- Standard artwork (Australian 12-inch vinyl single pictured)

Single by INXS

from the album Kick
- B-side: "Guns in the Sky"
- Released: 29 December 1987
- Genre: Funk-pop; dance-rock;
- Length: 3:38
- Label: Atlantic
- Songwriters: Andrew Farriss; Michael Hutchence;
- Producer: Chris Thomas

INXS singles chronology
| "Need You Tonight" (1987) | "New Sensation" (1987) | "Devil Inside" (1988) |

Music video
- "New Sensation" on YouTube

= New Sensation =

1987 single by INXS

"New Sensation" is a song by Australian rock group INXS. It was the third single (second in the UK) released from their sixth studio album, Kick (1987). The music was composed by Andrew Farriss and the lyrics were written by Michael Hutchence. The song features a Kirk Pengilly sax solo and lyrics about a partying lifestyle.
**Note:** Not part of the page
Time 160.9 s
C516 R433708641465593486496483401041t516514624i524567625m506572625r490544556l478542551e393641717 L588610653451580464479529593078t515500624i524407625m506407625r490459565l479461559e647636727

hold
"New Sensation" was released in the United Kingdom on 29 December 1987 and was issued worldwide the following year. It reached No. 3 on the US Billboard Hot 100, No. 9 in Australia, No. 25 in the United Kingdom, and No. 1 in Canada. The first line on the track, "Live, baby, live", was later referenced in the title of the band's 1991 release Live Baby Live. The video for the song was filmed on the roof of Municipal House in Prague and directed by Richard Lowenstein.

==Critical reception==
Cash Box called "New Sensation" "the pop-iest, hookiest song on the album, perhaps the most radio ready." In January 2018, as part of Triple M's "Ozzest 100", the "most Australian" songs of all time, "New Sensation" was ranked number 44.

==Live performances==
INXS and J.D. Fortune performed the song at the 2010 AFL Grand Final along with "Suicide Blonde". The song was also the first track to be performed at the London Astoria.

==Track listings==
7-inch: Atlantic / 7-89080 (US)
1. "New Sensation" – 3:38
2. "Guns in the Sky" (Kookaburra mix) – 2:20

- also available on MC (7 89080-4)

7-inch: Mercury / INXS 9 (UK)
1. "New Sensation" – 3:40
2. "Do Wot You Do" – 3:16

12-inch: Atlantic / 0-86572 (U.S.)
1. "New Sensation" (Nick's 12-inch mix) – 6:28
2. "Guns in the Sky" (Kick Ass mix) – 6:00

12-inch: Mercury / INXS 912 (UK)
1. "New Sensation" – 3:40
2. "Do Wot You Do" – 3:16
3. "Love Is (What I Say)"
4. "Same Direction"

12-inch: WEA Records / 0-258016 (Australia)
1. "New Sensation" (Nick's 12-inch mix) – 6:28
2. "Guns in the Sky" (Kick Ass mix) – 6:00
3. "New Sensation" (Nick's 7-inch mix) – 3:40

==Charts==

===Weekly charts===

| Chart (1988) | Peak position |
|---|---|
| Australia (ARIA) | 9 |
| Belgium (Ultratop 50 Flanders) | 19 |
| Canada Top Singles (RPM) | 1 |
| Canada Dance/Urban (RPM) | 13 |
| Europe (Eurochart Hot 100) | 79 |
| Ireland (IRMA) | 15 |
| Italy Airplay (Music & Media) | 17 |
| Netherlands (Dutch Top 40) | 18 |
| Netherlands (Single Top 100) | 14 |
| New Zealand (Recorded Music NZ) | 16 |
| South Africa (Springbok Radio) | 15 |
| Spain (AFYVE) | 9 |
| UK Singles (Official Charts) | 25 |
| US Billboard Hot 100 | 3 |
| US Dance Club Songs (Billboard) | 11 |
| US Dance Singles Sales (Billboard) | 33 |
| US Mainstream Rock (Billboard) | 8 |
| US Cash Box | 3 |
| West Germany (GfK) | 35 |

===Year-end charts===

| Chart (1988) | Position |
|---|---|
| Canada Top Singles (RPM) | 26 |
| US Billboard Hot 100 | 65 |

==Certifications==

| Region | Certification | Certified units/sales |
| New Zealand (RMNZ) | 2× Platinum | 60,000^{‡} |
| United Kingdom (BPI) | Silver | 200,000^{‡} |
^{‡} Sales+streaming figures based on certification alone.

==Covers==
Alternative rock band Snow Patrol covered the song for their Late Night Tales compilation. Their rendition was received positively by Hot Press magazine, which wrote that the song had been "well and truly patroled".